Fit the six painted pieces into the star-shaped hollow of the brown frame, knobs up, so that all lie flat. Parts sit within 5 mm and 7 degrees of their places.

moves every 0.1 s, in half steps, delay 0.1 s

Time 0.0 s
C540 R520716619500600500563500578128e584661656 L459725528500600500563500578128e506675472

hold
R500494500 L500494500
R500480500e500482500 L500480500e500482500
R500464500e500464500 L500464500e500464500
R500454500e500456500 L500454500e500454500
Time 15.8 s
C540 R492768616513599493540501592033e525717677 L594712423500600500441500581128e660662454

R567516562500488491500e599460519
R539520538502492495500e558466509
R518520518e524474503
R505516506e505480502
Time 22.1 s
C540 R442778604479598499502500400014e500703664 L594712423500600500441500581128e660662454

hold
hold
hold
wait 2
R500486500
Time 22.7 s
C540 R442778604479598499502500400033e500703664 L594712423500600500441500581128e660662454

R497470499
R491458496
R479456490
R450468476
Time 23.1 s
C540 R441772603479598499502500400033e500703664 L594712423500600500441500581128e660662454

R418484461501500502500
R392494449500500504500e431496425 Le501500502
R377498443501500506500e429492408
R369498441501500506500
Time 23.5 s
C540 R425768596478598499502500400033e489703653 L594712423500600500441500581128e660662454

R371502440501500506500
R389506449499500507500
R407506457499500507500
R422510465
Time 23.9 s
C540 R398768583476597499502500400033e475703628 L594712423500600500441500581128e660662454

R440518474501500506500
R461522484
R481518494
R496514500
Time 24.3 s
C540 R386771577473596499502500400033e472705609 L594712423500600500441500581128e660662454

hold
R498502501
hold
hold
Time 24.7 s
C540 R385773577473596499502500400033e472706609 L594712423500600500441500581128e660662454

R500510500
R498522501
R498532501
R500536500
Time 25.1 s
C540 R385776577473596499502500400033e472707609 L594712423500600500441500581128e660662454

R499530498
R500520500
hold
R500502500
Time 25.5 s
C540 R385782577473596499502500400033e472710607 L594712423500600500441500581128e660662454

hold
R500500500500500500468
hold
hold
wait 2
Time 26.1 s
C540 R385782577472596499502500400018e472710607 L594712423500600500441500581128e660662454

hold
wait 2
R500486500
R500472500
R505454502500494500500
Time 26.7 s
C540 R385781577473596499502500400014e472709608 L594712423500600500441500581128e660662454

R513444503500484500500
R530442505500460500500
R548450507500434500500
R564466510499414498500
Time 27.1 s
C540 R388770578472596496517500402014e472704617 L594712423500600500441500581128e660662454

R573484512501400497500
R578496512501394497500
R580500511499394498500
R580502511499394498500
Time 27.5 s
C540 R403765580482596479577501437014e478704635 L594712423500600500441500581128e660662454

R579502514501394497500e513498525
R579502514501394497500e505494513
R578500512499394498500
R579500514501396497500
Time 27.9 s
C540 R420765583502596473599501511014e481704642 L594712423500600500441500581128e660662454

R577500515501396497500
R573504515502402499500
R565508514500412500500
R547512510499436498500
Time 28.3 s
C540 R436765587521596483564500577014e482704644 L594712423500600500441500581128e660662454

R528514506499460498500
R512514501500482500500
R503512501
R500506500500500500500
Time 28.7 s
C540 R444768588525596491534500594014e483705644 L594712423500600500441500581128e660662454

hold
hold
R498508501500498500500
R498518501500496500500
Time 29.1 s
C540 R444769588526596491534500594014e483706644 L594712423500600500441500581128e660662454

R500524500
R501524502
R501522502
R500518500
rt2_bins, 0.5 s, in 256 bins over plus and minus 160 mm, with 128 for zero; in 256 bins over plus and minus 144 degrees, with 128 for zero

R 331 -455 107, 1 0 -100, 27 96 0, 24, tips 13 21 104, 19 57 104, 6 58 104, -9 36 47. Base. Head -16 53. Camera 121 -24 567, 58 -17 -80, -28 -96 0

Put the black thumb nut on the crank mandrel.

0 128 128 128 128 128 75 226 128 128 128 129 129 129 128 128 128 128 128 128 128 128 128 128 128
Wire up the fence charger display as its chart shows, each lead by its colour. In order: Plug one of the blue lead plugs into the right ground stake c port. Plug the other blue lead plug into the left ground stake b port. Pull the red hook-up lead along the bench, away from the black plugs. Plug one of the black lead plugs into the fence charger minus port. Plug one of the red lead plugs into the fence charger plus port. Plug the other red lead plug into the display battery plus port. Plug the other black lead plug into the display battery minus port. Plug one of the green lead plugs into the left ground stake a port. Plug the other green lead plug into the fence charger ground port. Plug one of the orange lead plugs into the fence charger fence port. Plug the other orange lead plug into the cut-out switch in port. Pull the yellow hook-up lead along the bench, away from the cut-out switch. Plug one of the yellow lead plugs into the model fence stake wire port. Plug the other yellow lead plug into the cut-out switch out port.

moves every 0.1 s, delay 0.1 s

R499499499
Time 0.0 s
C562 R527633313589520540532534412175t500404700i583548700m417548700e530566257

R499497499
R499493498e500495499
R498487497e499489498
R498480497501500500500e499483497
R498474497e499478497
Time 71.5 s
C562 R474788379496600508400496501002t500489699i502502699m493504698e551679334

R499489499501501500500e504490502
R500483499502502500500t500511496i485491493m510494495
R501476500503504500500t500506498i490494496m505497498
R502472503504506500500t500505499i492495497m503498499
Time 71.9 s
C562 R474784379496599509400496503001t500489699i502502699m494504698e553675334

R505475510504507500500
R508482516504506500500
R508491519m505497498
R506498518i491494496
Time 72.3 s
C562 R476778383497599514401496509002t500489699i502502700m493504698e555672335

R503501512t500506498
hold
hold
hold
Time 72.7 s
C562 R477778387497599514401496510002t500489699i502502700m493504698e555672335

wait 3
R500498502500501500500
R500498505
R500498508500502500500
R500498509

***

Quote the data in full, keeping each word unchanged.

Fit the six painted pieces into the star-shaped hollow of the brown frame, knobs up, so that all lie flat. Parts sit within 5 mm and 7 degrees of their places.

moves every 0.1 s, in half steps, delay 0.1 s

Time 0.0 s
C540 R520716619500600500563500578128e584661656 L459725528500600500563500578128e506675472

hold
R500494500 L500494500
R500480500e500482500 L500480500e500482500
R500464500e500464500 L500464500e500464500
R500454500e500456500 L500454500e500454500
Time 15.8 s
C540 R492768616513599493540501592033e525717677 L594712423500600500441500581128e660662454

R567516562500488491500e599460519
R539520538502492495500e558466509
R518520518e524474503
R505516506e505480502
Time 22.1 s
C540 R442778604479598499502500400014e500703664 L594712423500600500441500581128e660662454

hold
hold
hold
wait 2
R500486500
Time 22.7 s
C540 R442778604479598499502500400033e500703664 L594712423500600500441500581128e660662454

R497470499
R491458496
R479456490
R450468476
Time 23.1 s
C540 R441772603479598499502500400033e500703664 L594712423500600500441500581128e660662454

R418484461501500502500
R392494449500500504500e431496425 Le501500502
R377498443501500506500e429492408
R369498441501500506500
Time 23.5 s
C540 R425768596478598499502500400033e489703653 L594712423500600500441500581128e660662454

R371502440501500506500
R389506449499500507500
R407506457499500507500
R422510465
Time 23.9 s
C540 R398768583476597499502500400033e475703628 L594712423500600500441500581128e660662454

R440518474501500506500
R461522484
R481518494
R496514500
Time 24.3 s
C540 R386771577473596499502500400033e472705609 L594712423500600500441500581128e660662454

hold
R498502501
hold
hold
Time 24.7 s
C540 R385773577473596499502500400033e472706609 L594712423500600500441500581128e660662454

R500510500
R498522501
R498532501
R500536500
Time 25.1 s
C540 R385776577473596499502500400033e472707609 L594712423500600500441500581128e660662454

R499530498
R500520500
hold
R500502500
Time 25.5 s
C540 R385782577473596499502500400033e472710607 L594712423500600500441500581128e660662454

hold
R500500500500500500468
hold
hold
wait 2
Time 26.1 s
C540 R385782577472596499502500400018e472710607 L594712423500600500441500581128e660662454

hold
wait 2
R500486500
R500472500
R505454502500494500500
Time 26.7 s
C540 R385781577473596499502500400014e472709608 L594712423500600500441500581128e660662454

R513444503500484500500
R530442505500460500500
R548450507500434500500
R564466510499414498500
Time 27.1 s
C540 R388770578472596496517500402014e472704617 L594712423500600500441500581128e660662454

R573484512501400497500
R578496512501394497500
R580500511499394498500
R580502511499394498500
Time 27.5 s
C540 R403765580482596479577501437014e478704635 L594712423500600500441500581128e660662454

R579502514501394497500e513498525
R579502514501394497500e505494513
R578500512499394498500
R579500514501396497500
Time 27.9 s
C540 R420765583502596473599501511014e481704642 L594712423500600500441500581128e660662454

R577500515501396497500
R573504515502402499500
R565508514500412500500
R547512510499436498500
Time 28.3 s
C540 R436765587521596483564500577014e482704644 L594712423500600500441500581128e660662454

R528514506499460498500
R512514501500482500500
R503512501
R500506500500500500500
Time 28.7 s
C540 R444768588525596491534500594014e483705644 L594712423500600500441500581128e660662454

hold
hold
R498508501500498500500
R498518501500496500500
Time 29.1 s
C540 R444769588526596491534500594014e483706644 L594712423500600500441500581128e660662454

R500524500
R501524502
R501522502
R500518500
rt2_bins, 0.5 s, in 256 bins over plus and minus 160 mm, with 128 for zero; in 256 bins over plus and minus 144 degrees, with 128 for zero

R 331 -455 107, 1 0 -100, 27 96 0, 24, tips 13 21 104, 19 57 104, 6 58 104, -9 36 47. Base. Head -16 53. Camera 121 -24 567, 58 -17 -80, -28 -96 0

Put the black thumb nut on the crank mandrel.

0 128 128 128 128 128 75 226 128 128 128 129 129 129 128 128 128 128 128 128 128 128 128 128 128
Wire up the fence charger display as its chart shows, each lead by its colour. In order: Plug one of the blue lead plugs into the right ground stake c port. Plug the other blue lead plug into the left ground stake b port. Pull the red hook-up lead along the bench, away from the black plugs. Plug one of the black lead plugs into the fence charger minus port. Plug one of the red lead plugs into the fence charger plus port. Plug the other red lead plug into the display battery plus port. Plug the other black lead plug into the display battery minus port. Plug one of the green lead plugs into the left ground stake a port. Plug the other green lead plug into the fence charger ground port. Plug one of the orange lead plugs into the fence charger fence port. Plug the other orange lead plug into the cut-out switch in port. Pull the yellow hook-up lead along the bench, away from the cut-out switch. Plug one of the yellow lead plugs into the model fence stake wire port. Plug the other yellow lead plug into the cut-out switch out port.

moves every 0.1 s, delay 0.1 s

R499499499
Time 0.0 s
C562 R527633313589520540532534412175t500404700i583548700m417548700e530566257

R499497499
R499493498e500495499
R498487497e499489498
R498480497501500500500e499483497
R498474497e499478497
Time 71.5 s
C562 R474788379496600508400496501002t500489699i502502699m493504698e551679334

R499489499501501500500e504490502
R500483499502502500500t500511496i485491493m510494495
R501476500503504500500t500506498i490494496m505497498
R502472503504506500500t500505499i492495497m503498499
Time 71.9 s
C562 R474784379496599509400496503001t500489699i502502699m494504698e553675334

R505475510504507500500
R508482516504506500500
R508491519m505497498
R506498518i491494496
Time 72.3 s
C562 R476778383497599514401496509002t500489699i502502700m493504698e555672335

R503501512t500506498
hold
hold
hold
Time 72.7 s
C562 R477778387497599514401496510002t500489699i502502700m493504698e555672335

wait 3
R500498502500501500500
R500498505
R500498508500502500500
R500498509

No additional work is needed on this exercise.